‘I needed a challenge’: Frida’s story
In fall 2021, Stanford offered an undergraduate computer science course, CS 105: Introduction to Computers, to under-resourced schools nationwide through a partnership with the National Education Equity Lab. Frida Gonzalez, then a sophomore at Birmingham Community Charter High School in Los Angeles, took that inaugural course. She thrived in the class and later, as a junior and senior, served as a mentor for fellow students at her high school taking the same course. In April 2024, she was accepted into Stanford. You can watch the video with her story above, or read the transcript below.

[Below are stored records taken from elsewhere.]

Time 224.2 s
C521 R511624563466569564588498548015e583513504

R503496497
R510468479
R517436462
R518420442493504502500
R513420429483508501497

Stanford courses available to Title I high schools now include offerings in bioengineering, ethics, and civil rights history; the program reached more than 1,290 students in its first two years.
Transcript
Frida Gonzalez: I'm Frida Gonzalez. I'm a 12th grader and I go to Birmingham Community Charter High School. I decided to take CS 105 at first because I felt that I needed a challenge. CS 105 really pushes you out of your comfort zone, it really puts you in that position of a college class.
I am an only child; my parents are both from Mexico and they immigrated here in the early ’90s. Being first gen, after I took CS 105 and brought home that A+, my entire family was so proud of me, and I think that that really warmed my heart. It really made me feel good about myself, that I could learn anything that I put my mind to.
It made a lot of difference that CS 105 was specifically a Stanford course for me, because throughout middle school I had always heard about Stanford and how great of a school it was. The course really definitely built up my confidence to apply to different colleges, a lot more prestigious colleges, especially: Stanford, U Penn, U Chicago, Johns Hopkins, Columbia, Barnard, and USC.
During CS 105 we had the amazing help of Elina, our teaching fellow at the time. She was really sort of a huge mentor for a lot of us. She was someone who we could go to for any specific questions, and although she wasn't there in person, it did feel like she was, because we had weekly Zoom meetings with her. And we could do online one-on-one tutoring with her as well.
I'm a peer mentor for CS 105. It involves me sort of working alongside the students and guiding them through the coding projects that I took two years ago.
It's really nice to kind of see that they understand something after my explanations. I took a lot of inspiration from Elina, who was such a great help for all of us, and so I kind of wanted to reciprocate that. It really just makes me feel all warm and fuzzy because I know that I had at least a small impact in their lives.